De gecoördineerde smaad- en lastercampagne die pro-Israëlische organisaties, activisten en columnisten na het uitlekken van het Wob-verzoek tegen The Rights Forum ontketenden spreekt boekdelen. Die had ingrijpende gevolgen voor de organisatie en haar medewerkers. Zij kregen te maken met een tsunami aan beledigingen en bedreigingen en de online publicatie van persoonlijke gegevens. Het pleidooi voor een ‘veilige omgeving’ door uitgerekend de universiteiten en organisaties die hier debet aan waren is volledig misplaatst.
Speciale aandacht verdient de hausse aan ongefundeerde beschuldigingen van antisemitisme die uit pro-Israëlische kringen is geuit. Bewijzen daarvoor zijn niet geleverd; er is niet eens een poging toe gedaan, en niemand zag in het vermeende antisemitisme reden om aangifte te doen. Zelden was beter waarneembaar hoe het begrip ‘antisemitisme’ wordt misbruikt om besluitvorming te beïnvloeden en organisaties en personen te beschadigen en het zwijgen op te leggen. Dit intussen klassieke misbruik leidt tot vérgaande gevoelens van onveiligheid, onrecht en discriminatie en dient eindelijk tot actie te leiden, zowel van de politiek als de Nationaal Coördinator Antisemitismebestrijding.
De handelwijze van de universiteiten heeft grote schadelijke gevolgen. Met het (deels) negeren van het Wob-verzoek ondermijnen zij een wettig en democratisch instrument en schrikken zij toekomstig gebruik ervan af. Het feit dat een maand na dato nog geen formeel onderzoek naar het uitlekken is ingesteld vergroot de schade. Zo wordt bijgedragen aan de krimpende ruimte voor democratisch debat en vrije meningsvorming en -uiting.

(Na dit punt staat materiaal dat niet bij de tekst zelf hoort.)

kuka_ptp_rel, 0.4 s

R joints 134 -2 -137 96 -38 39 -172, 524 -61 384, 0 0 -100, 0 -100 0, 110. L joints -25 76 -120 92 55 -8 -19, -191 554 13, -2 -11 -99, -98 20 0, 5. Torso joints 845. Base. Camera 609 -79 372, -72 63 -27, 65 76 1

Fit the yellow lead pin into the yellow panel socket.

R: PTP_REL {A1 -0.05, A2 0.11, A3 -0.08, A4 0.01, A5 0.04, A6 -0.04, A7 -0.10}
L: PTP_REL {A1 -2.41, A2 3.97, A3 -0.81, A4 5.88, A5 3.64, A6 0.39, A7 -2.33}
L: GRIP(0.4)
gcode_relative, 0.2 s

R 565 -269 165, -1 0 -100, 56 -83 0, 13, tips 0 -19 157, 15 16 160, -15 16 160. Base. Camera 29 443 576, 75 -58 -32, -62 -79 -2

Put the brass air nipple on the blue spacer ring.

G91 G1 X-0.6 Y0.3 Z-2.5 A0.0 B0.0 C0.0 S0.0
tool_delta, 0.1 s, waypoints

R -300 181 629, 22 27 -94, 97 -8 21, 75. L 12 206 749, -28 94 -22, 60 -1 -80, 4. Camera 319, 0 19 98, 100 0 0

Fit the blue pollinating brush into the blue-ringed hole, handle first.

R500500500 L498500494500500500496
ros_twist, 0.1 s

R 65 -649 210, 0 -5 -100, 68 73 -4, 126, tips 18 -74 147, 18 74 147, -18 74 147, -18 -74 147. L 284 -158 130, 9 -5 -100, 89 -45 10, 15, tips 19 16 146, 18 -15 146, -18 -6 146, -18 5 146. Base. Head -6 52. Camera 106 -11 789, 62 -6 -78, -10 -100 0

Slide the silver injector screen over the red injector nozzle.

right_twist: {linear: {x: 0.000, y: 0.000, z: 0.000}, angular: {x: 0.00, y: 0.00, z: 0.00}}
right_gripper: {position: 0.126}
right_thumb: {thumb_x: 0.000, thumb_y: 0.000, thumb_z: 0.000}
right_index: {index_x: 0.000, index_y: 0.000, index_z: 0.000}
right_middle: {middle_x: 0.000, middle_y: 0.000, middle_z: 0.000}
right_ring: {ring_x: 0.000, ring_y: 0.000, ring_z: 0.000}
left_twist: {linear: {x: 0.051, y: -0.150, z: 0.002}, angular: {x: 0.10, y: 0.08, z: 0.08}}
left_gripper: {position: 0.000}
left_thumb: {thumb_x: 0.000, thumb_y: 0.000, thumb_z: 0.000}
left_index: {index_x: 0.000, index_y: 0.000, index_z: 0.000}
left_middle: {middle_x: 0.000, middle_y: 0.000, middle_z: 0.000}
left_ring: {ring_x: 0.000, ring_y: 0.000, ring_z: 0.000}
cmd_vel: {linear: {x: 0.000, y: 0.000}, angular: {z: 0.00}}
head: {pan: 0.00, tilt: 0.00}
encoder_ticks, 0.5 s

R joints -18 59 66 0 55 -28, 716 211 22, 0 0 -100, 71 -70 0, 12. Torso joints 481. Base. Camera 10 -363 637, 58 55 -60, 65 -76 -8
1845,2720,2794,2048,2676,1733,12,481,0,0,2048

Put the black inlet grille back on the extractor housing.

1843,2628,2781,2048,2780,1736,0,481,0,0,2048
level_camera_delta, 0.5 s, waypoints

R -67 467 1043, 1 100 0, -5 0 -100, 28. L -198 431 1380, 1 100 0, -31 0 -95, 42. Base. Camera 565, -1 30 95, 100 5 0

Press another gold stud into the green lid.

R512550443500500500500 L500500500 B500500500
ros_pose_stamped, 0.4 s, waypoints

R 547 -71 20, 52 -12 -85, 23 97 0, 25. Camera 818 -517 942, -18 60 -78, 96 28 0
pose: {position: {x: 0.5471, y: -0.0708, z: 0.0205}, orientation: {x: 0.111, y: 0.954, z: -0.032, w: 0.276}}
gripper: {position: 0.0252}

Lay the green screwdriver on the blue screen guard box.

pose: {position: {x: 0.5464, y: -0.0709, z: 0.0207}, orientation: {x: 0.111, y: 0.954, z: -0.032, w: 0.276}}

De door de universiteiten aangedragen argumenten wijzen wij af. Wat zij ons verwijten doen zij zelf: het uitzonderen van organisaties op grond van hun activiteiten en identiteit. De universiteiten doen er goed aan te analyseren wat hen precies is overkomen en in dat verband te kijken naar de analogie met buitenlandse universiteiten waar zich vergelijkbare processen afspelen.
Wij blijven bij ons standpunt dat de universiteiten het ingediende Wob-verzoek integraal dienen te honoreren. Daarnaast roepen wij hen op alles in het werk te stellen om een veilige omgeving voor medewerkers en studenten te garanderen, waarin ook pleitbezorging voor de rechten van de Palestijnen en bekritisering van het Israëlische regime van bezetting, kolonisering en apartheid onbelemmerd kunnen plaatsvinden.